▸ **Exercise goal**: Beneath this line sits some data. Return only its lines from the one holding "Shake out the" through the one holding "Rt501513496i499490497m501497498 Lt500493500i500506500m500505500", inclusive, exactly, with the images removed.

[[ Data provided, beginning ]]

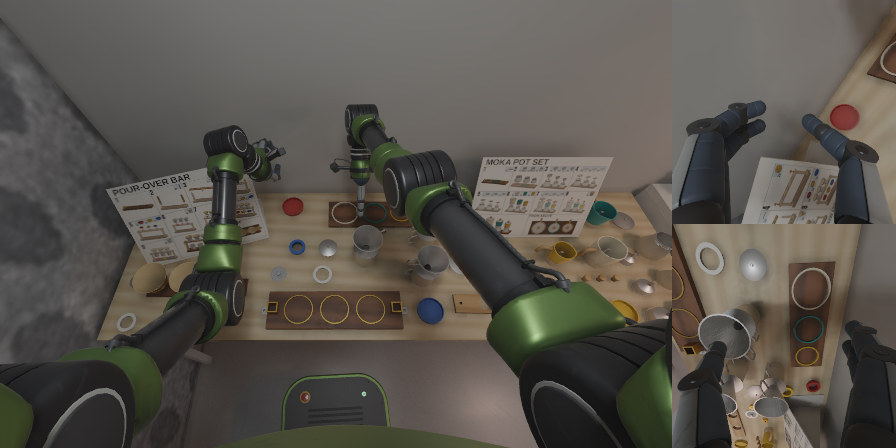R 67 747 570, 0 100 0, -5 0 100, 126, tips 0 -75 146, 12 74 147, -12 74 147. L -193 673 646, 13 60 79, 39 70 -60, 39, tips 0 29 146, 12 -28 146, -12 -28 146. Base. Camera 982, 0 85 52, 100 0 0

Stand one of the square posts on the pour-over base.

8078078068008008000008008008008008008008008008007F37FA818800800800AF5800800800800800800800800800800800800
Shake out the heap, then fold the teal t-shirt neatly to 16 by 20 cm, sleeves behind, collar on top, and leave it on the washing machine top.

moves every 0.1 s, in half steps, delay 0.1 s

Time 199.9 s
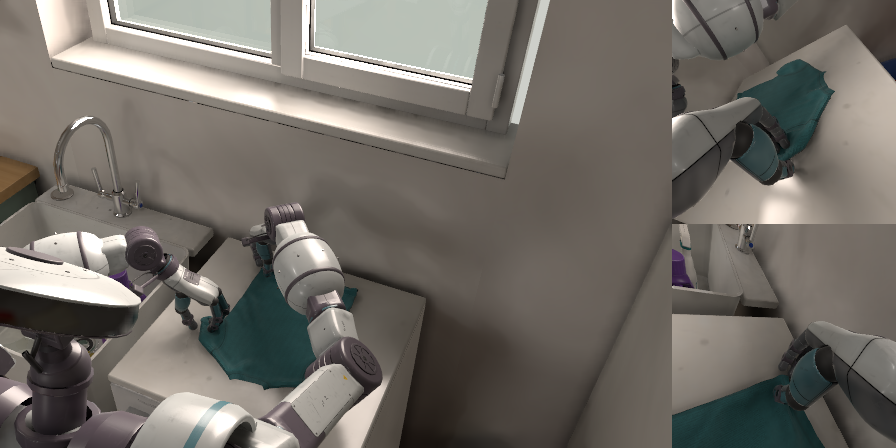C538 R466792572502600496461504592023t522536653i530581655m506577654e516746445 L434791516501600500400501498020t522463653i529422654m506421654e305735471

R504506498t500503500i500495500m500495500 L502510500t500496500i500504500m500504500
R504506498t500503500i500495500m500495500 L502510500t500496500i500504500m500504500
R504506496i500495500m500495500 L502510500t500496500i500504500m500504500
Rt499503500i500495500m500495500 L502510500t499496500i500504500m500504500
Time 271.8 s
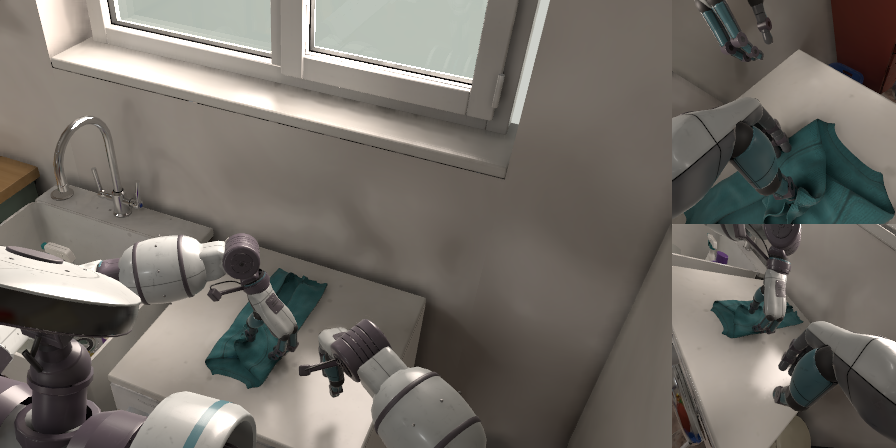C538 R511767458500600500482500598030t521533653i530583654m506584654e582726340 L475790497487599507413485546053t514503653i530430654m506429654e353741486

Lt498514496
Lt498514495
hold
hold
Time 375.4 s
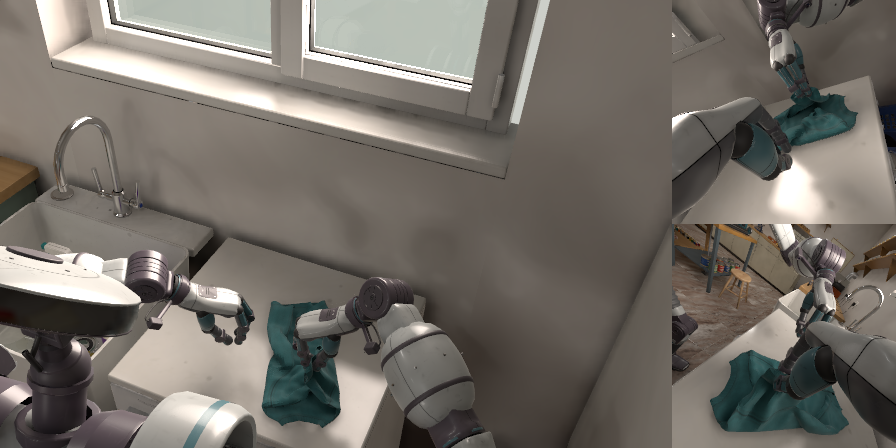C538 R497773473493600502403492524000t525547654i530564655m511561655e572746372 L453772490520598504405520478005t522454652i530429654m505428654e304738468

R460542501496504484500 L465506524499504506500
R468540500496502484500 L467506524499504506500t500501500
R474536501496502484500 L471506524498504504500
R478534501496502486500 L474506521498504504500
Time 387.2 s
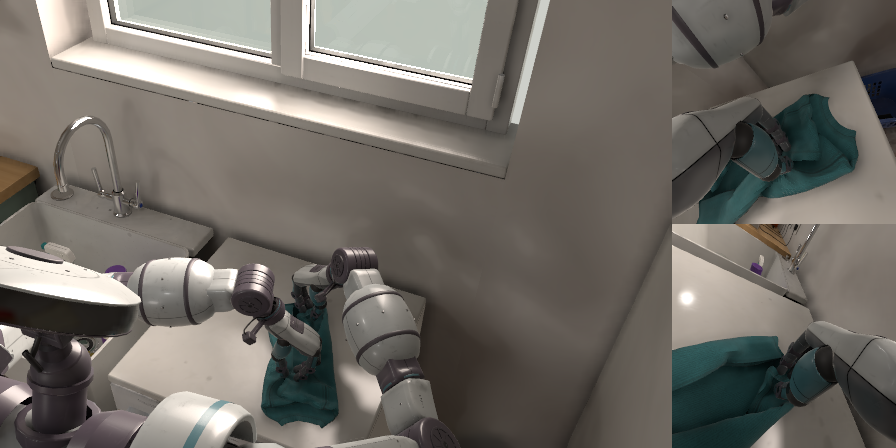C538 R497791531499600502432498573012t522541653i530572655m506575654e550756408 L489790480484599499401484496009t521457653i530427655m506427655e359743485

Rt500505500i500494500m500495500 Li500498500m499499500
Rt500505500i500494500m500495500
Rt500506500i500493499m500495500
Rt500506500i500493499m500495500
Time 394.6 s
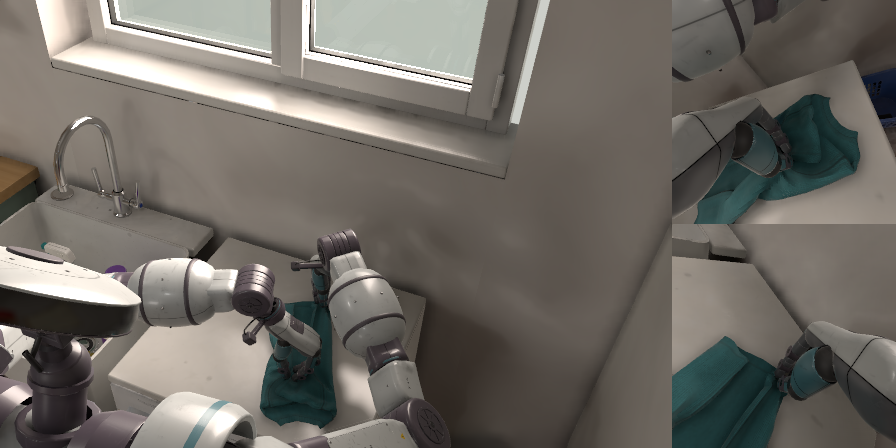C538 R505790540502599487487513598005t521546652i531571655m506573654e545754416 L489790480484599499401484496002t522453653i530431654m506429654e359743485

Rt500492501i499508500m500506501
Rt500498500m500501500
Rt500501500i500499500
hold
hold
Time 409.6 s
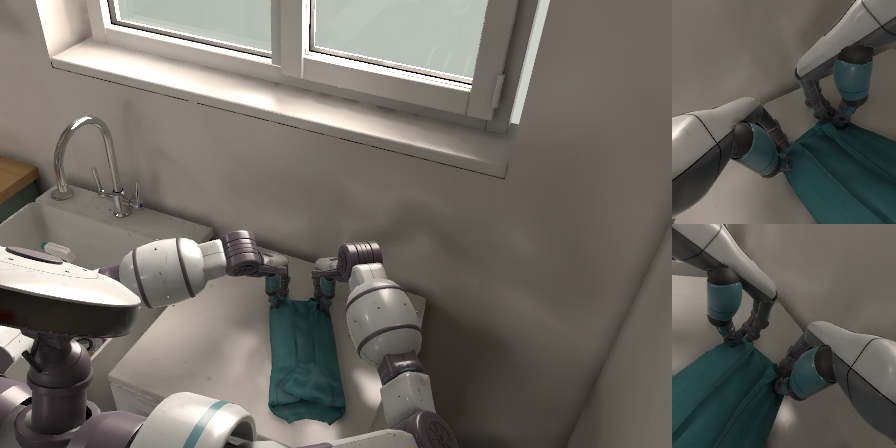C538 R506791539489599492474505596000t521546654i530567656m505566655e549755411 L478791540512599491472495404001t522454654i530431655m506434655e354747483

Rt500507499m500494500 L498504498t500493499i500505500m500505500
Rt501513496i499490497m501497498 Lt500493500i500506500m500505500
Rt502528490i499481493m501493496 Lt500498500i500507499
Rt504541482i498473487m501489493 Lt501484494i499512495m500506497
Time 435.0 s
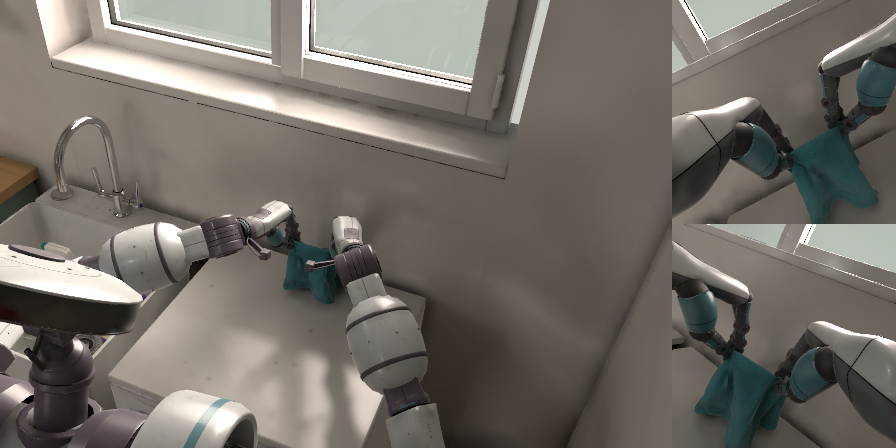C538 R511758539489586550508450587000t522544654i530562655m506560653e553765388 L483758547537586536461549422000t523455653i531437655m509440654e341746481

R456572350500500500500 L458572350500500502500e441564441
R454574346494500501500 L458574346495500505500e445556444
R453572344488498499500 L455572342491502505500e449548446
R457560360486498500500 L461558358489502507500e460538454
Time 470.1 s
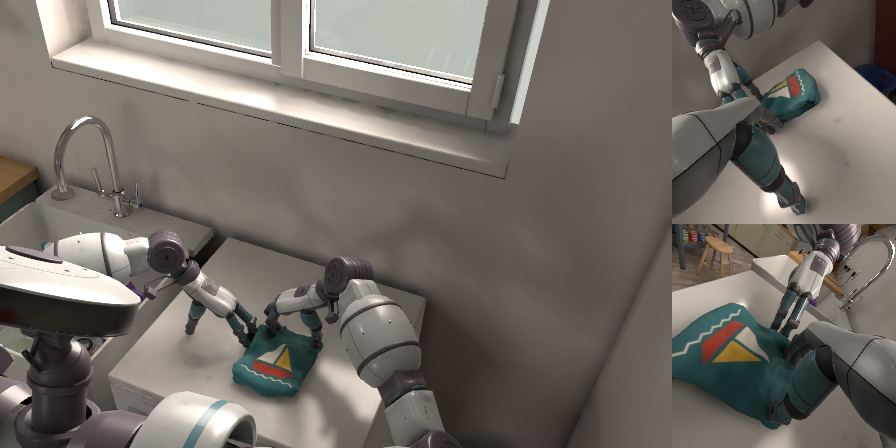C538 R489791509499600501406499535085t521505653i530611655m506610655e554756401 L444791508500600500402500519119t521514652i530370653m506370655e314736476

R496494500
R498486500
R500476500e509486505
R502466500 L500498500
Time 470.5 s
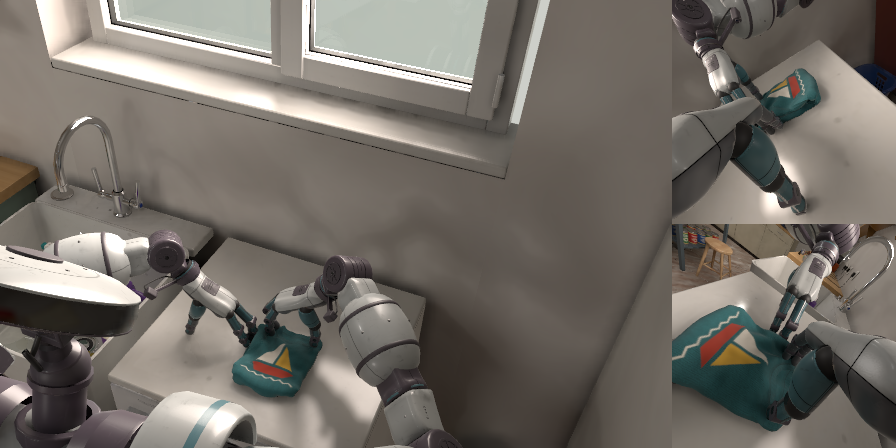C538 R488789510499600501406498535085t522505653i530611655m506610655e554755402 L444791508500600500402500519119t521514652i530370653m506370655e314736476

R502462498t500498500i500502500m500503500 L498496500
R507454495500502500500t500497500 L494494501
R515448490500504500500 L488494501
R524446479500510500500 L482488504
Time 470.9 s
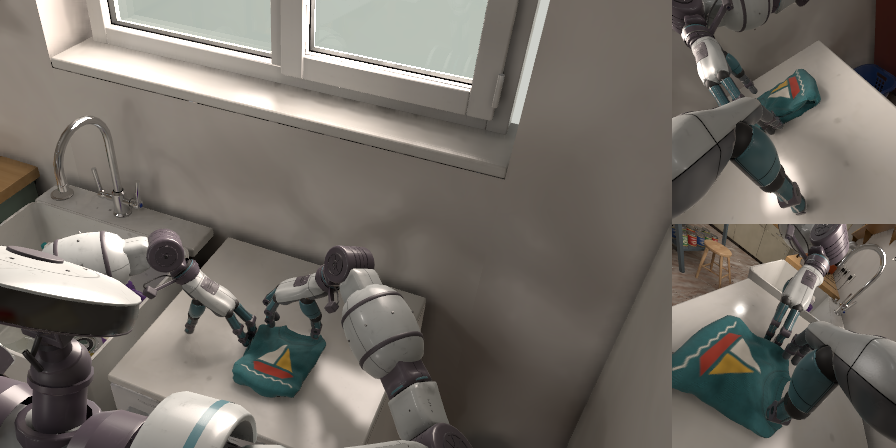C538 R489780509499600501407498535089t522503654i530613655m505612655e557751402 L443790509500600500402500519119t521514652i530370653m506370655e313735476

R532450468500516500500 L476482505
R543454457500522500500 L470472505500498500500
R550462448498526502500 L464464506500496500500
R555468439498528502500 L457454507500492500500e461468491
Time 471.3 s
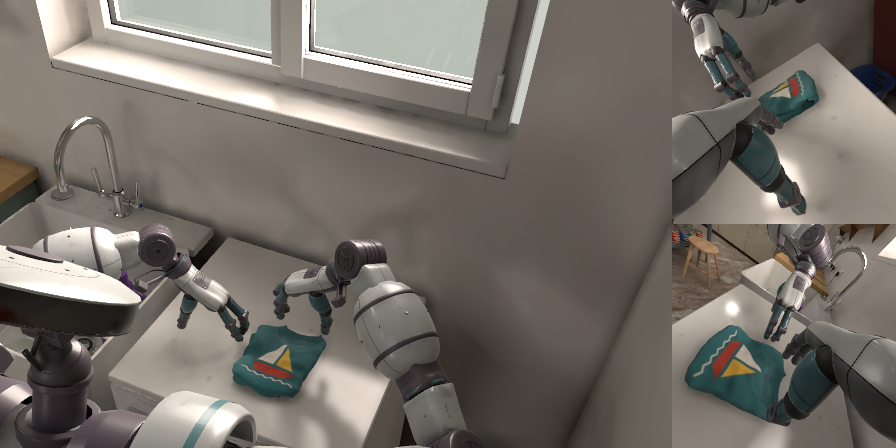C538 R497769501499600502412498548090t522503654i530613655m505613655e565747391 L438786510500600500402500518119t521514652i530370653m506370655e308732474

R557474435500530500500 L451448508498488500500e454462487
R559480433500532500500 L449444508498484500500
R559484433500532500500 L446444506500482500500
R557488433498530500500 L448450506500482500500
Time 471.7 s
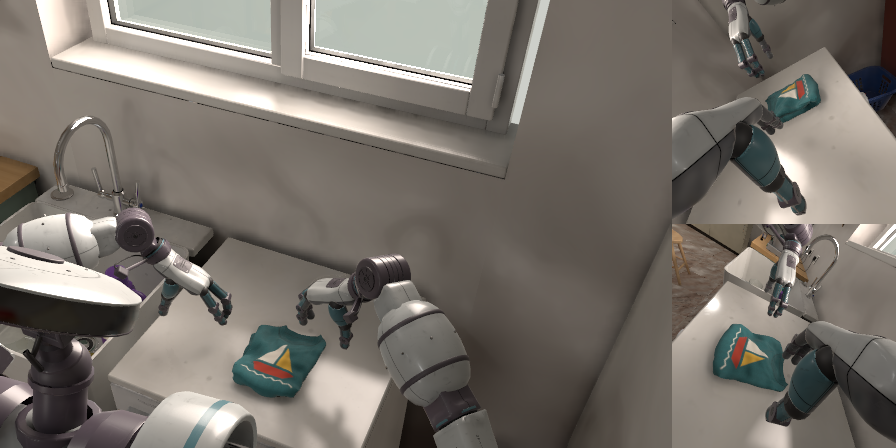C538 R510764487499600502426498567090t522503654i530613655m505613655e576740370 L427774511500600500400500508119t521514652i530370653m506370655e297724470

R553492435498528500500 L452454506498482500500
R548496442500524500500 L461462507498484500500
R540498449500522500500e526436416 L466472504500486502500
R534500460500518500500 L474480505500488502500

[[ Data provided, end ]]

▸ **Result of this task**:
Shake out the heap, then fold the teal t-shirt neatly to 16 by 20 cm, sleeves behind, collar on top, and leave it on the washing machine top.

moves every 0.1 s, in half steps, delay 0.1 s

Time 199.9 s
C538 R466792572502600496461504592023t522536653i530581655m506577654e516746445 L434791516501600500400501498020t522463653i529422654m506421654e305735471

R504506498t500503500i500495500m500495500 L502510500t500496500i500504500m500504500
R504506498t500503500i500495500m500495500 L502510500t500496500i500504500m500504500
R504506496i500495500m500495500 L502510500t500496500i500504500m500504500
Rt499503500i500495500m500495500 L502510500t499496500i500504500m500504500
Time 271.8 s
C538 R511767458500600500482500598030t521533653i530583654m506584654e582726340 L475790497487599507413485546053t514503653i530430654m506429654e353741486

Lt498514496
Lt498514495
hold
hold
Time 375.4 s
C538 R497773473493600502403492524000t525547654i530564655m511561655e572746372 L453772490520598504405520478005t522454652i530429654m505428654e304738468

R460542501496504484500 L465506524499504506500
R468540500496502484500 L467506524499504506500t500501500
R474536501496502484500 L471506524498504504500
R478534501496502486500 L474506521498504504500
Time 387.2 s
C538 R497791531499600502432498573012t522541653i530572655m506575654e550756408 L489790480484599499401484496009t521457653i530427655m506427655e359743485

Rt500505500i500494500m500495500 Li500498500m499499500
Rt500505500i500494500m500495500
Rt500506500i500493499m500495500
Rt500506500i500493499m500495500
Time 394.6 s
C538 R505790540502599487487513598005t521546652i531571655m506573654e545754416 L489790480484599499401484496002t522453653i530431654m506429654e359743485

Rt500492501i499508500m500506501
Rt500498500m500501500
Rt500501500i500499500
hold
hold
Time 409.6 s
C538 R506791539489599492474505596000t521546654i530567656m505566655e549755411 L478791540512599491472495404001t522454654i530431655m506434655e354747483

Rt500507499m500494500 L498504498t500493499i500505500m500505500
Rt501513496i499490497m501497498 Lt500493500i500506500m500505500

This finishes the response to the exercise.